The answer is to pay the farmers properly in the first place, and protect them from competition from imports that are produced to lower standards than we have here in the UK Riverford founder, Guy Singh-Watson

 “We know that food production is important for the nation’s food security– and we’re clear that this can be done in harmony with nature,” points out Guy Singh-Watson, founder of Riverford Organic Farmers. “Riverford has been doing this for over 35 years. We are proof that it can be done, but farmers need a fair deal in the supply chain, so that systems like our own can flourish.

I do not believe that the answer to the UK’s farming problems is to ditch the green cap, subsidise fossil fuels and continue to allow neo nicotinoids; the answer is to pay the farmers properly in the first place, and protect them from competition from imports that are produced to lower standards than we have here in the UK,” adds Singh-Watson.

“If the government are serious about food security, they should revive the horticulture strategy, which they ditched last year. We’re heavily reliant on imports, with 85 per cent of our fruit and 43 per cent of our vegetables currently imported.
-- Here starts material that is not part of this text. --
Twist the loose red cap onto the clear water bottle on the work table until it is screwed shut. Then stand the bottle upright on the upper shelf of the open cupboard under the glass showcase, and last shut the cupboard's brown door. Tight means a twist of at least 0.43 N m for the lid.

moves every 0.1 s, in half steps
Simply offshoring our emissions, biodiversity loss, and water usage to other countries represents a shunning of our own responsibility to produce fruit and vegetables sustainably,” adds Sustain’s Will White.
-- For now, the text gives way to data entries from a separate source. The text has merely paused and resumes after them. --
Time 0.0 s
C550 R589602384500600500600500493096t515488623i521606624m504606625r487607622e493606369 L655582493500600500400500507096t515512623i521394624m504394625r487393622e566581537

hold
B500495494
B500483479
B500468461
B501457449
The Prime Minister also announced plans to cut red tape around permitted development rights so farmers can develop buildings and diversify their businesses. Fairness in the supply chain was also on the agenda – new regulations for the dairy sector are presently on Parliament’s table – the focus on reasonable and transparent contracts, with similar regulations for the pig sector due to come later this year, with the egg sector expected to follow. A new supply chain fairness review of the poultry sector is also set to be launched, and Defra is expected to consult stakeholders on whether the sheep and beef sectors should follow. 
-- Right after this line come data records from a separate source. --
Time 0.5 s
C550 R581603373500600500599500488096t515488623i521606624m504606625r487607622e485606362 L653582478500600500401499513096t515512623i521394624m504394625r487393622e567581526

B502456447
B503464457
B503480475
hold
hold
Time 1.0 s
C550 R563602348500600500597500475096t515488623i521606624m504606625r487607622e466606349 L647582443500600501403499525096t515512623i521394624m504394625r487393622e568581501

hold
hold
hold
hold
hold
Horticulture, however, was the glaring omission in the government’s future plans, something that Harriet Bell, Regenerative Farming Lead at Riverford Organic Farmers, feels the public ought to be questioning: “Horticulture is the smartest option for UK food security, both for our own health and the health of the environment. That no mention of this sector was made by the Prime Minister, despite the government’s Fresh Produce Supply Chain review still being open for comment, shows just how undervalued this essential sector really is.

Thank goodness for the British public, more than 100,000 of whom signed our Get Fair About Farming petition, demanding better treatment for our fruit and veg farmers who are on their knees – with almost half expecting to be out of business within the year. We’re also perplexed as to why the government is failing to ‘join up’ regulation across the whole supply chain – instead, tasking different departments with regulating different parts of the samesupply chain. This feels like a recipe for siloed thinking and ultimately, exposes our farmers to supermarket exploitation of these weaknesses. It also ignores multiple, cross-party calls to review and strengthen the powers of the Groceries Code Adjudicator and bring desperately needed industry-wide reform to the sector.”